Se il datore non versa, che fare?

In questo caso si possono tentare due strade: l’azione giudiziaria o la domanda di riscatto.

Nel caso dell’azione giudiziaria, il lavoratore danneggiato può citare in giudizio il datore di lavoro per il risarcimento del danno. Lo prevede il Codice civile, che indica l’imprenditore come responsabile della mancata contribuzione e, di conseguenza, del danno subìto dal lavoratore. I tempi della giustizia però, in questi casi, sono lunghi. Inoltre, un orientamento ormai consolidato della magistratura, fa sì che quest’azione legale venga intrapresa solo quando il danno per il lavoratore si manifesti realmente, cioè quando arriva concretamente il momento di andare in pensione.

L’altro possibile rimedio al danno subìto consiste nel chiedere il riscatto dei periodi di lavoro scoperti dal punto di vista previdenziale. Percorrendo questa strada, il lavoratore si vedrà riconoscere dall'Inps una rendita, d’importo pari alla pensione o alla quota di pensione che sarebbe spettata al lavoratore in base ai contributi omessi. Anche in questo caso, però, gli svantaggi non mancano: il lavoratore deve, infatti, versare una somma di denaro, in genere molto onerosa. Si può procedere con la domanda di riscatto solo a determinate condizioni: una di queste consiste nel provare l'esistenza del rapporto di lavoro, fornendo documenti con data certa, come, ad esempio, le lettere di assunzione o di licenziamento, le buste paga o gli estratti di libro paga; non valgono le prove testimoniali, gli atti di notorietà o le dichiarazioni del datore di lavoro fatte “ora, per allora”. Fanno eccezione i periodi di servizio nelle amministrazioni pubbliche che, invece, possono essere documentati anche con dichiarazioni rilasciate dagli enti interessati. Un’altra condizione imprescindibile è quella di essere stati iscritti all’Inps durante il periodo in cui il datore non ha versato i contributi. Questo vuol dire che i periodi di lavoro coperti da altri enti contributivi, come ad esempio l’Inpdap, non sono riscattabili. Infine, un altro aspetto fondamentale per ottenere il riscatto è che non sussista più l’obbligo assicurativo per i contributi non versati, ma che, all’epoca dello scoperto, fosse previsto l’obbligo.

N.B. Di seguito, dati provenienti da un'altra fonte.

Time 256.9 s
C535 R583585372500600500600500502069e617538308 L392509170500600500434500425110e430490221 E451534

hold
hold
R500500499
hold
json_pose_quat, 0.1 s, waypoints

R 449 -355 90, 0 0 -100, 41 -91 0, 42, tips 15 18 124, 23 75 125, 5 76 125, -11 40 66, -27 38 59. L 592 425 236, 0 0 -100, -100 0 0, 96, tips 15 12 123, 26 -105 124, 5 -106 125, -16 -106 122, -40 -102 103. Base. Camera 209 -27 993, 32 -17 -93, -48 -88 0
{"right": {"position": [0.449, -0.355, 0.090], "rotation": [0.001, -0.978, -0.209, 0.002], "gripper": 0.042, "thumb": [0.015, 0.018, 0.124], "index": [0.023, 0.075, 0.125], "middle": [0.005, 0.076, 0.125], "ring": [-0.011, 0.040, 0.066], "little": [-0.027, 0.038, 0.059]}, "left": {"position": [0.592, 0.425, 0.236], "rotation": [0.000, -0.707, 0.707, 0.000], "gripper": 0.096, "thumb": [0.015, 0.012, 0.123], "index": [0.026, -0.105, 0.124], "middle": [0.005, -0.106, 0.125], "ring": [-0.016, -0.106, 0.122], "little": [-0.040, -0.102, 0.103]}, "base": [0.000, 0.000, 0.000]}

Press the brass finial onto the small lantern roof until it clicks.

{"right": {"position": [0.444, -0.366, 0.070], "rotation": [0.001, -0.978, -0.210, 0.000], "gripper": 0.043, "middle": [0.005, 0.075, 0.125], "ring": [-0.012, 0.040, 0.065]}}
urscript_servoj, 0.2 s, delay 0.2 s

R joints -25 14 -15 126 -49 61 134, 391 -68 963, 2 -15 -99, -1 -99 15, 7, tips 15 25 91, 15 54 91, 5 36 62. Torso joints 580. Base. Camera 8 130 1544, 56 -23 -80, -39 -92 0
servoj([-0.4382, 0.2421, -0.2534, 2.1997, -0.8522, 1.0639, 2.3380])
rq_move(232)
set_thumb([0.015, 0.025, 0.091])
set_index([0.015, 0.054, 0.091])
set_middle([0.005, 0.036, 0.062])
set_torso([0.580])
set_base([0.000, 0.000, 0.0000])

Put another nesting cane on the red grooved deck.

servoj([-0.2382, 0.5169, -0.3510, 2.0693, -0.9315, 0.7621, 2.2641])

Quando fare domanda di riscatto

Si può presentare la richiesta di riscatto in qualunque momento, anche quando si è già andati in pensione. I periodi riscattati, una volta perfezionate tutte le operazioni necessarie, sono efficaci esattamente come se il versamento degli oneri contributivi fosse avvenuto nel passato, al momento giusto.